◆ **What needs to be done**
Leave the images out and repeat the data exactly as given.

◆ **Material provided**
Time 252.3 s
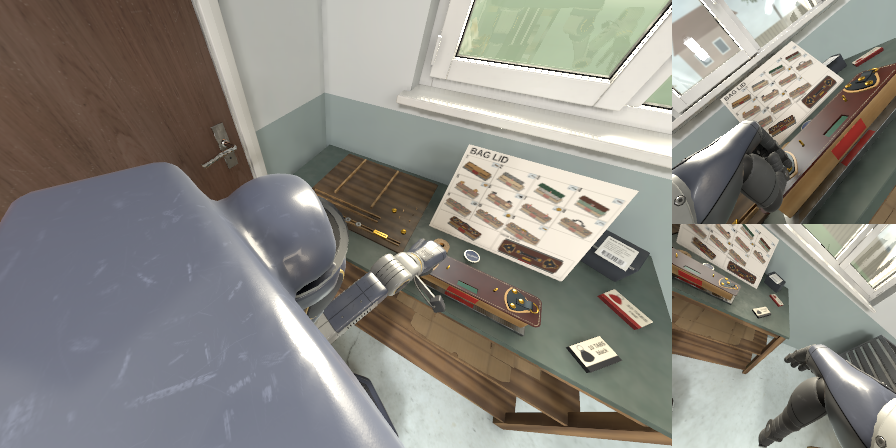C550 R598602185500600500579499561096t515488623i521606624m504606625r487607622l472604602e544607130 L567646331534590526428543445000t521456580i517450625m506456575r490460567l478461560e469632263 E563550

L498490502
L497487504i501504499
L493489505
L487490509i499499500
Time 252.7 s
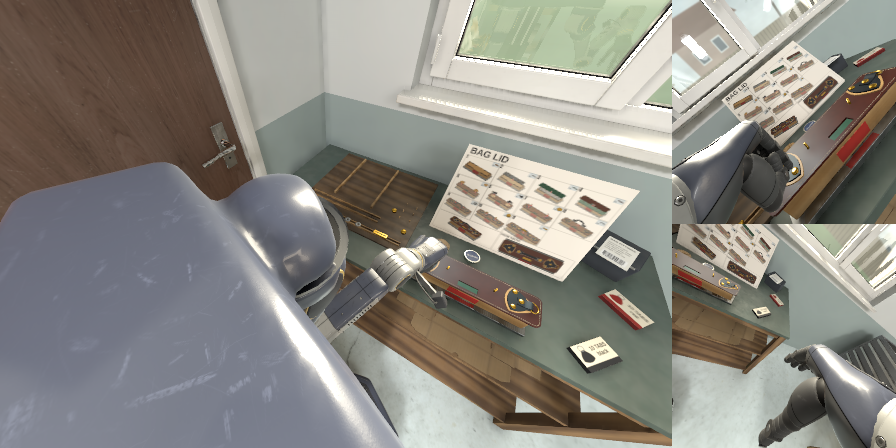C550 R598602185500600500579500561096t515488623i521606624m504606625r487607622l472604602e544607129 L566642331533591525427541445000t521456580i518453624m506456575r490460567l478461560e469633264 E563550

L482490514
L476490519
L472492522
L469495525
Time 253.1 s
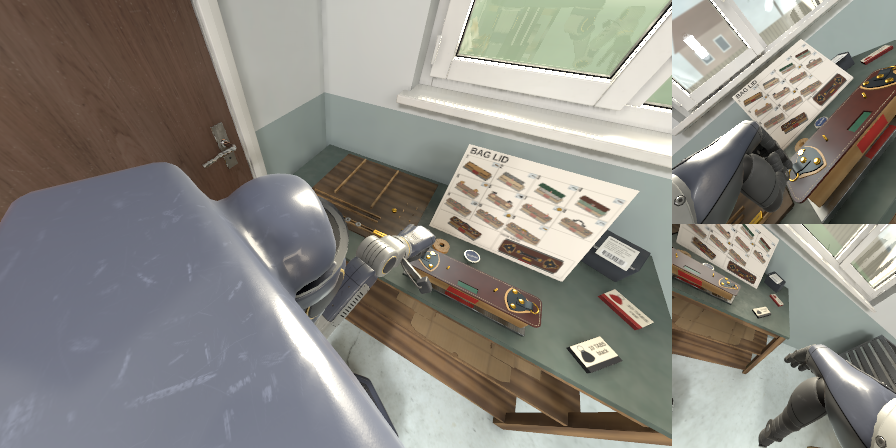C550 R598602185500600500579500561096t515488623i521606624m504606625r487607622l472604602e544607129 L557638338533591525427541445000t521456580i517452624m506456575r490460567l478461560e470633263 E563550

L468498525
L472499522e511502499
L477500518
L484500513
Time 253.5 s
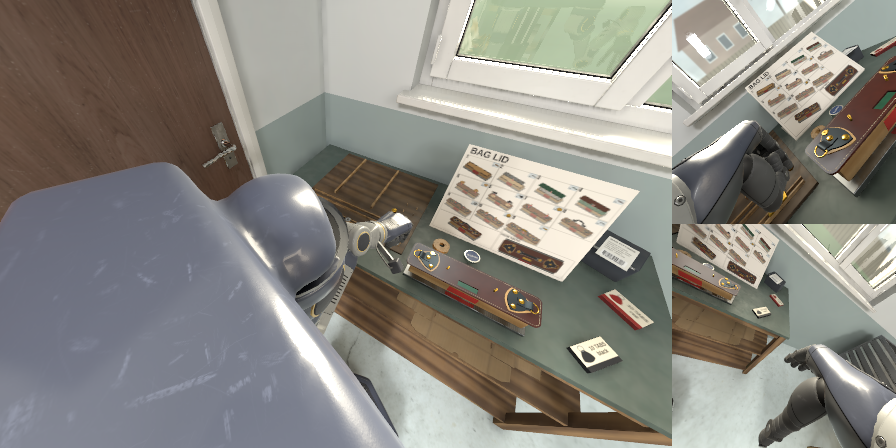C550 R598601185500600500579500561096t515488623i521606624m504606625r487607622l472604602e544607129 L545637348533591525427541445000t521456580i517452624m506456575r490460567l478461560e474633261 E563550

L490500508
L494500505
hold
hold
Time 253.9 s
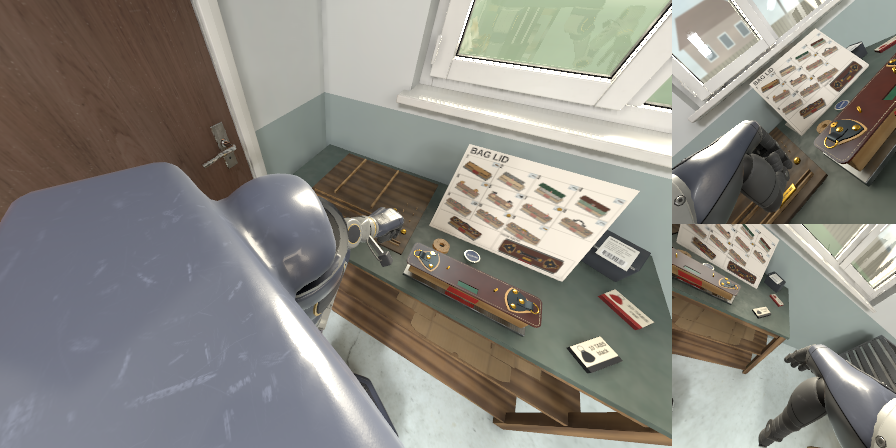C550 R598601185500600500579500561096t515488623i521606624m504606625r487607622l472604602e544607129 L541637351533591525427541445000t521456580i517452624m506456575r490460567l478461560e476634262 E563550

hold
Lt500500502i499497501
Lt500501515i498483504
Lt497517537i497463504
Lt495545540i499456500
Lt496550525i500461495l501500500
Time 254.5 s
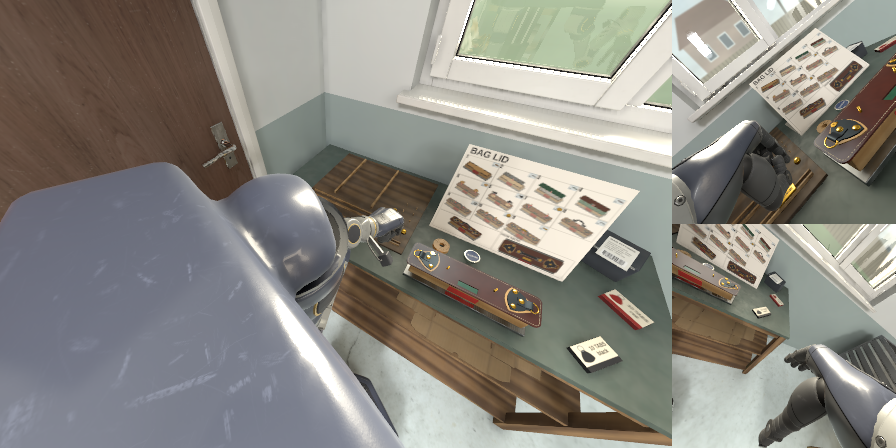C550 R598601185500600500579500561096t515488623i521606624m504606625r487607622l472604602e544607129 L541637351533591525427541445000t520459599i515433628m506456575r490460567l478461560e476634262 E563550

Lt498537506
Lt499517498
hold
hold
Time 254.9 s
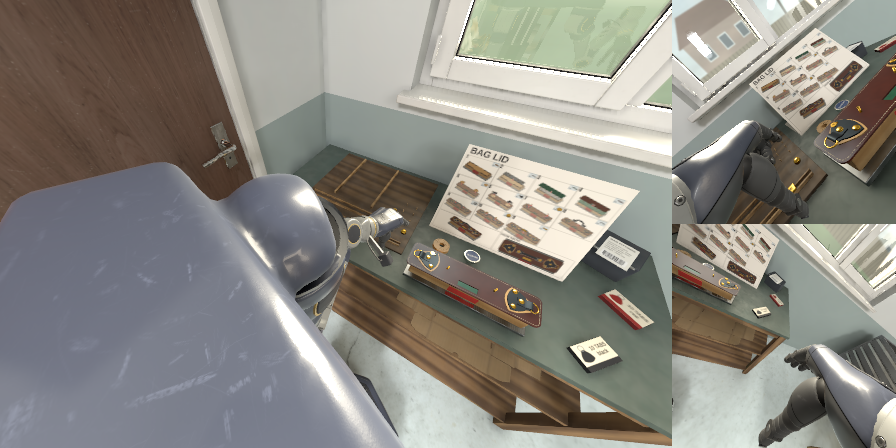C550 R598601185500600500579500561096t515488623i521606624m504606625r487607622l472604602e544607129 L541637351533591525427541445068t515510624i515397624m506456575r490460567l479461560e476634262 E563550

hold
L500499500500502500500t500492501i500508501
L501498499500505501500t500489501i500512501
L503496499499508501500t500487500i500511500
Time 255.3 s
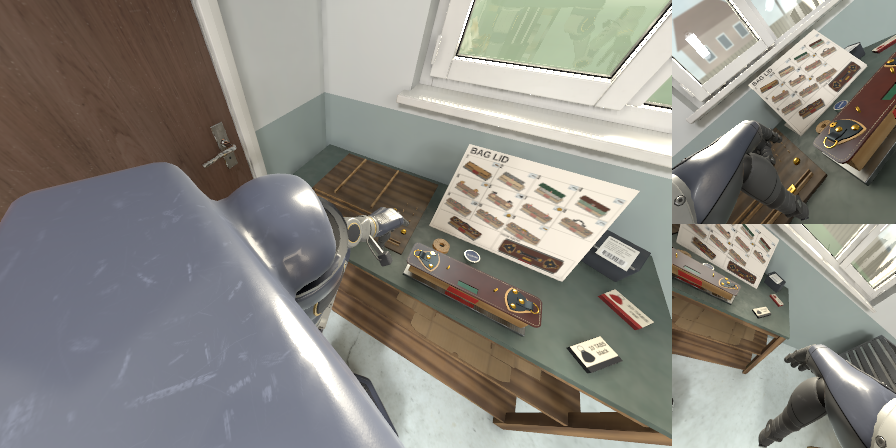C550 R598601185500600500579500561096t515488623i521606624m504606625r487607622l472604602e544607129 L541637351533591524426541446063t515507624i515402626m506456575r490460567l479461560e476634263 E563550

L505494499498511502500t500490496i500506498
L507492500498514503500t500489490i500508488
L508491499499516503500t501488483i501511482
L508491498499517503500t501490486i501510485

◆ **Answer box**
Time 252.3 s
C550 R598602185500600500579499561096t515488623i521606624m504606625r487607622l472604602e544607130 L567646331534590526428543445000t521456580i517450625m506456575r490460567l478461560e469632263 E563550

L498490502
L497487504i501504499
L493489505
L487490509i499499500
Time 252.7 s
C550 R598602185500600500579500561096t515488623i521606624m504606625r487607622l472604602e544607129 L566642331533591525427541445000t521456580i518453624m506456575r490460567l478461560e469633264 E563550

L482490514
L476490519
L472492522
L469495525
Time 253.1 s
C550 R598602185500600500579500561096t515488623i521606624m504606625r487607622l472604602e544607129 L557638338533591525427541445000t521456580i517452624m506456575r490460567l478461560e470633263 E563550

L468498525
L472499522e511502499
L477500518
L484500513
Time 253.5 s
C550 R598601185500600500579500561096t515488623i521606624m504606625r487607622l472604602e544607129 L545637348533591525427541445000t521456580i517452624m506456575r490460567l478461560e474633261 E563550

L490500508
L494500505
hold
hold
Time 253.9 s
C550 R598601185500600500579500561096t515488623i521606624m504606625r487607622l472604602e544607129 L541637351533591525427541445000t521456580i517452624m506456575r490460567l478461560e476634262 E563550

hold
Lt500500502i499497501
Lt500501515i498483504
Lt497517537i497463504
Lt495545540i499456500
Lt496550525i500461495l501500500
Time 254.5 s
C550 R598601185500600500579500561096t515488623i521606624m504606625r487607622l472604602e544607129 L541637351533591525427541445000t520459599i515433628m506456575r490460567l478461560e476634262 E563550

Lt498537506
Lt499517498
hold
hold
Time 254.9 s
C550 R598601185500600500579500561096t515488623i521606624m504606625r487607622l472604602e544607129 L541637351533591525427541445068t515510624i515397624m506456575r490460567l479461560e476634262 E563550

hold
L500499500500502500500t500492501i500508501
L501498499500505501500t500489501i500512501
L503496499499508501500t500487500i500511500
Time 255.3 s
C550 R598601185500600500579500561096t515488623i521606624m504606625r487607622l472604602e544607129 L541637351533591524426541446063t515507624i515402626m506456575r490460567l479461560e476634263 E563550

L505494499498511502500t500490496i500506498
L507492500498514503500t500489490i500508488
L508491499499516503500t501488483i501511482
L508491498499517503500t501490486i501510485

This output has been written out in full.